4. Il résulte de l'ensemble de ce qui précède que M. et Mme A ne sont pas fondés à soutenir que c'est à tort que, par le jugement attaqué, le tribunal administratif de Montreuil a rejeté de leur demande. Par suite, leurs conclusions présentées au titre de l'article L. 761-1 du code de justice administrative ne peuvent également qu'être rejetées.

DÉCIDE :

Article 1er : La requête de M. et Mme A est rejetée.

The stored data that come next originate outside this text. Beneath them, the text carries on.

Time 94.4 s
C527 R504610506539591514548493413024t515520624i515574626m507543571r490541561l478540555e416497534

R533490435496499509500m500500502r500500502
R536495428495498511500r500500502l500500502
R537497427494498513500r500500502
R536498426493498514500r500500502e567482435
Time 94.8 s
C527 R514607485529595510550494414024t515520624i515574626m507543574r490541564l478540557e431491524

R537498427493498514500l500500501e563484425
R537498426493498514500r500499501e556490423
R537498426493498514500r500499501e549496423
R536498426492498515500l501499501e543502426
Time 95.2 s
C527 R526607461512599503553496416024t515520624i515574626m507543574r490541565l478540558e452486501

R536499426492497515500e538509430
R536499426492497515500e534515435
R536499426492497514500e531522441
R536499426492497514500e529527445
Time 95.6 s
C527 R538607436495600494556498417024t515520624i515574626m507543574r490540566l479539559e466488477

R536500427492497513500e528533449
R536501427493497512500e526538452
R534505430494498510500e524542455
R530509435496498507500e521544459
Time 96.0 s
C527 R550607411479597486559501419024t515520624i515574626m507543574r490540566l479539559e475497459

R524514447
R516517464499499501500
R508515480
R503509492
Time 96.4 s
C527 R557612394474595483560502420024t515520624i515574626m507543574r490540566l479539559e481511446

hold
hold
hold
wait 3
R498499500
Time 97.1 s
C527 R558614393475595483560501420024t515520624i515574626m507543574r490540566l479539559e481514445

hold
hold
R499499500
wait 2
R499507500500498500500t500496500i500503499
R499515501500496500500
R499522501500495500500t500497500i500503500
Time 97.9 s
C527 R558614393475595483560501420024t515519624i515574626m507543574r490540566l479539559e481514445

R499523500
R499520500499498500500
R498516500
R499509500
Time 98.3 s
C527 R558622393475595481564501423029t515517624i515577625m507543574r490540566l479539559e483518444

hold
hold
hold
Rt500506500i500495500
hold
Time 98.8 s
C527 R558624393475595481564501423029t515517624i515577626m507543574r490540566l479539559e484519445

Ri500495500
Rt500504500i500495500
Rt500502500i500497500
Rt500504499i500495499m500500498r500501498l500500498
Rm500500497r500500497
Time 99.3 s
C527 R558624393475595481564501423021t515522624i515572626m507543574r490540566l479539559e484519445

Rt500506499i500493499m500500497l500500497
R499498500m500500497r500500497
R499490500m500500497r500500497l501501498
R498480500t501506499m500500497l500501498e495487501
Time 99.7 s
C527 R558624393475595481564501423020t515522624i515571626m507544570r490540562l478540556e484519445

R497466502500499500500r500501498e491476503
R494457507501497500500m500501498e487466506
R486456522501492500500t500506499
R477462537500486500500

Article 2 : Le présent arrêt sera notifié à M. et Mme B A et au ministre de l'économie, des finances et de la souveraineté industrielle et numérique.

Copie en sera adressée à la direction des impôts des non-résidents (division des affaires juridiques).

Délibéré après l'audience du 13 mars 2025, à laquelle siégeaient :

- M. Barthez, président de chambre,

- Mme Milon, présidente assesseure,

- Mme Lellig, première conseillère.

Rendu public par mise à disposition au greffe, le 15 avril 2025.

La rapporteure,

W. LELLIGLe président,

A. BARTHEZ

La greffière,

E. VERGNOL

La République mande et ordonne au ministre de l'économie, des finances et de la souveraineté industrielle et numérique en ce qui le concerne ou à tous commissaires de justice à ce requis en ce qui concerne les voies de droit commun contre les parties privées, de pourvoir à l'exécution de la présente décision.